Demographic problems will likely also arise in analysis that assumes that all age groups are fairly represented in social-media data. A recent study by the Pew Research Center (Washington, DC) found that although 86% of internet users ages 18 to 29 used social media, only 52% of users ages 50 to 64 did so; that figure dropped to just 32% for users older than age 65. The same study also noted that more female internet users than male internet users use social media (71% versus 62%) and that rural internet users are less likely to use social media than are urban users.
Another challenge to the integrity of social data is the rise of click farms—groups that create fake "likes" for comments posted on Facebook's (Menlo Park, California) social network, views of videos on YouTube's (a subsidiary of Google) website, and followers of posters on Twitter's social network. An online casino that sublicensed the Monopoly brand from Hasbro (Pawtucket, Rhode Island) was among the companies that bought Facebook "likes."
Data ownership and the concentration of data among a small number of companies are also growing issues for users of search-engine and social data. As the value of search-engine and social data grows, these companies could gain data monopolies that give them an unfair advantage over competitors. Such companies may even require governments to prop them up in the event of a crisis. Jason Healey, director of the Atlantic Council's (Washington, DC) Cyber Statecraft Initiative, recently argued that the strategic importance of some IT companies could lead to a situation in which the companies become "too big too fail," as was the assessment of certain financial institutions by decision makers in 2008.
Governments are starting to see a need to help manage and maintain internet data. An ambitious British Library (London, England) project aims to archive copies of all 4.8 million websites on the United Kingdom's web domain. At Strategic Business Insights' recent Explorer workshop on big data in Washington, DC, participants from the US government discussed the need to preserve both commercially owned and public data (though legal and practical challenges exist in doing so).

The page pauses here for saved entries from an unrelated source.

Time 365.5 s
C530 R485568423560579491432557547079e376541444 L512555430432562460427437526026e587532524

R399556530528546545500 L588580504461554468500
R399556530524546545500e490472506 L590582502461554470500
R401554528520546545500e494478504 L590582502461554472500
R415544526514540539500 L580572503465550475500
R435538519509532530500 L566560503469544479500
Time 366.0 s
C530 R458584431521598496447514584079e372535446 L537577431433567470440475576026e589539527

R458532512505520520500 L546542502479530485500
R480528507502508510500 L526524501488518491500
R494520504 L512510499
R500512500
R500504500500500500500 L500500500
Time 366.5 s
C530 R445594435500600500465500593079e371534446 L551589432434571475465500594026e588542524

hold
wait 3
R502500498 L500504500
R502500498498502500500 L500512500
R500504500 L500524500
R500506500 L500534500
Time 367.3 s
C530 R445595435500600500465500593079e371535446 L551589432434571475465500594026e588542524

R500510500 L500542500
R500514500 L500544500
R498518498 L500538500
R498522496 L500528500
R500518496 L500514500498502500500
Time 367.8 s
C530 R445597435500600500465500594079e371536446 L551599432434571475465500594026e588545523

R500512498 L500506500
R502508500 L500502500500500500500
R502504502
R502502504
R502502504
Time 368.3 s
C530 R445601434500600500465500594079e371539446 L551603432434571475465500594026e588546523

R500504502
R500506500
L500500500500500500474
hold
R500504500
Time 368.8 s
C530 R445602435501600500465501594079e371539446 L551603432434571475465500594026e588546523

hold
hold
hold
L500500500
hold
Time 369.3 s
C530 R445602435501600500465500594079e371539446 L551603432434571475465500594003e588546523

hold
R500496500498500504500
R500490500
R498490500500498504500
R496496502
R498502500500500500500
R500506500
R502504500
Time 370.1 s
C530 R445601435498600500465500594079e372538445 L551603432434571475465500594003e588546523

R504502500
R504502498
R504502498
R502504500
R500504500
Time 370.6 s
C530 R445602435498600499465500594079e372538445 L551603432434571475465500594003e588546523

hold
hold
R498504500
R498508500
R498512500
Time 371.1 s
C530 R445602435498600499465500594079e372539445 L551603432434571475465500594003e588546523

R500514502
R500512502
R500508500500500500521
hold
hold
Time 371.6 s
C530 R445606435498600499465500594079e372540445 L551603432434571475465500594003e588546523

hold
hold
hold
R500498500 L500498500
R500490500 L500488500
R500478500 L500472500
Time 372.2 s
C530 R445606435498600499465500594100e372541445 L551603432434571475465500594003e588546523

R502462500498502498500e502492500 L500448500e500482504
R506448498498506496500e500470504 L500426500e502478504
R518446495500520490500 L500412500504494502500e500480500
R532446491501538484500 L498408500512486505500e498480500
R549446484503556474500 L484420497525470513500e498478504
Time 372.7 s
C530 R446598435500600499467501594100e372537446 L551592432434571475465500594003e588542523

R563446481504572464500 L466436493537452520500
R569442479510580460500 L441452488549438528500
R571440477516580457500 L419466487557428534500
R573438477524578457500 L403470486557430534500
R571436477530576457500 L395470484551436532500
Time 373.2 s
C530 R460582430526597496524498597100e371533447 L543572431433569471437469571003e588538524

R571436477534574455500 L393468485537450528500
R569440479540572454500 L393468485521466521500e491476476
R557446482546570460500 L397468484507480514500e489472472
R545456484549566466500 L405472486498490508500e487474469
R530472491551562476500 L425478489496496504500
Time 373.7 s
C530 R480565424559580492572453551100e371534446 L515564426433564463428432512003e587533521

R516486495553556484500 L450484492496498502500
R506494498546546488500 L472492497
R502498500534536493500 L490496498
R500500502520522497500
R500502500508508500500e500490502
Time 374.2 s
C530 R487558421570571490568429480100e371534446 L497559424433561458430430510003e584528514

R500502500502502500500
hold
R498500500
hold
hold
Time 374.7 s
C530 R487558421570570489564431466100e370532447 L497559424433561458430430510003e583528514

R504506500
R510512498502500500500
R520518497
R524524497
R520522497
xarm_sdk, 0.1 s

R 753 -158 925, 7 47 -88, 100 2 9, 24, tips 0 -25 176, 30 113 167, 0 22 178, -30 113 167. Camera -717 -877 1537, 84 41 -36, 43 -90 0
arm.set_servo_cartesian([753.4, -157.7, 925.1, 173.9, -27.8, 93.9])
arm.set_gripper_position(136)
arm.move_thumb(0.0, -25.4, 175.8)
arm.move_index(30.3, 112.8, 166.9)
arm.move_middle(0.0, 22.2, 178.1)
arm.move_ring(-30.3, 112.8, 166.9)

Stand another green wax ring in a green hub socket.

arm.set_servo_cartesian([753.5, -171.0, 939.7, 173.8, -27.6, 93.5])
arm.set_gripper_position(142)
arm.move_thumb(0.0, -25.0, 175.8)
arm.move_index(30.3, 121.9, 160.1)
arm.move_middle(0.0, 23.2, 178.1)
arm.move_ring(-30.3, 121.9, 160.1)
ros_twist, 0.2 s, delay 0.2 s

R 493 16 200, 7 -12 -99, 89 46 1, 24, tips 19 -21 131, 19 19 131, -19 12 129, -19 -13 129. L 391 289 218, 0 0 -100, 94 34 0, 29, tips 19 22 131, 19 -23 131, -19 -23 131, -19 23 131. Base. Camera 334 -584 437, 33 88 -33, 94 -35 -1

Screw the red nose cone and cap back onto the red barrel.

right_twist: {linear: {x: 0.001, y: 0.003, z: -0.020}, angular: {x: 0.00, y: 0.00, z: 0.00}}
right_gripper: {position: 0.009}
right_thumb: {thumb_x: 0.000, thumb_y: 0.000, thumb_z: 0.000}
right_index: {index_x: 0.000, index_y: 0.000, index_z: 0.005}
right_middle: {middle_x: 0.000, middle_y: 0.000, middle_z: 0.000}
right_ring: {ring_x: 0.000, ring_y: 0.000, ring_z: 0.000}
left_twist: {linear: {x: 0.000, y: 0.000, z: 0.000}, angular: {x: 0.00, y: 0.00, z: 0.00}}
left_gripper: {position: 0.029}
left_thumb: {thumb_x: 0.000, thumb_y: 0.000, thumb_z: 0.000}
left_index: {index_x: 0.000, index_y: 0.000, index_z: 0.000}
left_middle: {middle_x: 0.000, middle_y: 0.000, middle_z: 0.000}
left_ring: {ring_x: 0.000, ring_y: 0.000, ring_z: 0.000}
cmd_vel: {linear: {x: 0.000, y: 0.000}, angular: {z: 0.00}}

Social and search-engine data are valuable resources, enabling an increasingly wide variety of applications. Although opportunities to create new products and services are plentiful, clear challenges also exist. Aside from hacking and fraud, the characteristics and behaviors of search-engine and social-media users can create spurious analysis. And the potential for data monopolies could damage free markets. Organizations should continue to exploit search-engine and social data but actively manage the risks that such exploitation creates.